Это был городок типично бюргерский, памятный еще по картинке в школьном учебнике, такой благополучный и довольный собой, так аккуратно разрисованный разными красками: ярко-красные черепичные крыши, ярко-зеленые деревья, ярко-желтый песок дорожек… Деревья стоят вдоль дорожек по струнке. По разузоренному плиточному тротуару торжественно шествует к кирхе гроссфатер, с молодцевато и воинственно закрученными кверху усами, об руку с осанистой гроссмуттер, а перед ними чинный внучонок, с пробором на голове и в шерстяных гольфах… Под всем этим, чтоб не ошибиться, в школьном учебнике стояла подпись: «Der Stadt» — «Город».
Но когда мы ворвались в этот городок на плечах отступавшего противника, застрявшая в памяти картинка учебника не сразу вновь возникла перед глазами.

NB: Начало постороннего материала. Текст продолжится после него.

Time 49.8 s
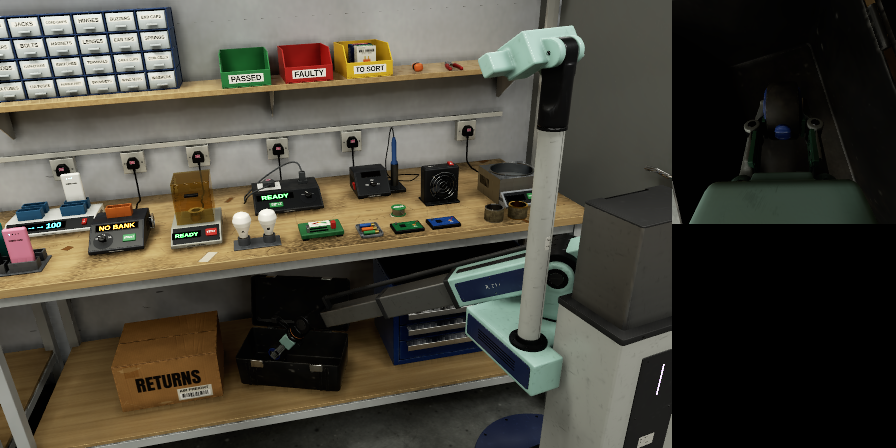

Приниженный, вобрав голову поглубже в плечи, укутавшись, точно в отрепье, в рваные клочья дыма, городок прикинулся жалким, нищим и несчастным. На улицах попадались одни старухи, одеты они были в черные, только черные и обязательно штопаные платья. Из каждого окна свисали огромные белые полотнища — простыни, скатерти, сшитые как флаги полотенца, — они задевали тебя за шлем, за штык винтовки, приставали: «Пощадите!»
Перед нами не следует унижаться — это вызывает в нас отвращение. Городок не понимал этого. Он умел если не кичиться, то только унижаться.
И над сборочными мастерскими Мессершмитта на окраине тоже плескалось белое полотнище. Правда, когда наши бойцы прорвались к мастерским вплотную, оттуда застрочил пулемет. Какой-то сержант и двое солдат вломились тогда в мастерскую с фланга, высадили дверь на чердак и выстрелам в спину прикончили эсэсовца, лежавшего за пулеметам. Эсэсовец был одет уже в штатское, а рукав его — предусмотрительно, заранее — перетянут белой повязкой. Педантичности он не изменил до самой смерти. Но и педантичность его не спасла.